The campaign is a bold move from Klarna in the face of criticism. The Swedish firm could have taken a more reflective tack, but has instead opted to go all guns blazing against the big banks. 

And although we aren’t yet ready to give Klarna a free pass, it’s certainly tough to argue that it’s any worse than credit card companies. After all, Klarna might well encourage overspending — but at least it’s overspending without the threat of incurring more than the cost of a purchase (for the vast majority of its products, at least). 

As to whether Klarna is better than credit cards, that is a thornier issue.

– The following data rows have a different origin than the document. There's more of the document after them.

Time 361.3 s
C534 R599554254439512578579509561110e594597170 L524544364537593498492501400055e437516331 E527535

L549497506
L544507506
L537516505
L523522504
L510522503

How do you quantify the potential consumer harm of greater spending with no interest and no fees as a lure, versus the potential harm of getting into credit card debt? While we can’t say definitively that the no interest route is preferable — it is hard to believe that anyone would advocate getting into debt as the better option. 

But the real bottom line is this: when faced with public and regulatory criticism, it helps to have $1bn in the bank to splash on “mythbusting”. 

And by the sounds of things, Klarna is set to top up its coffers once again. According to a Business Insider report published May 27, Klarna is set to raise again — this time from tech investor SoftBank — at a valuation north of $40bn. It was valued at $31bn when it raised $1bn in March.

What's extraordinary is that the raise isn’t even the latest bit of Klarna news. On May 27, shortly after news of the SoftBank round broke, the company announced that it had suffered a serious data breach. CEO Sebastian Siemiatkowski said on Twitter that some 9.5k customers had been affected.

All in a week’s work for Europe’s most valuable fintech.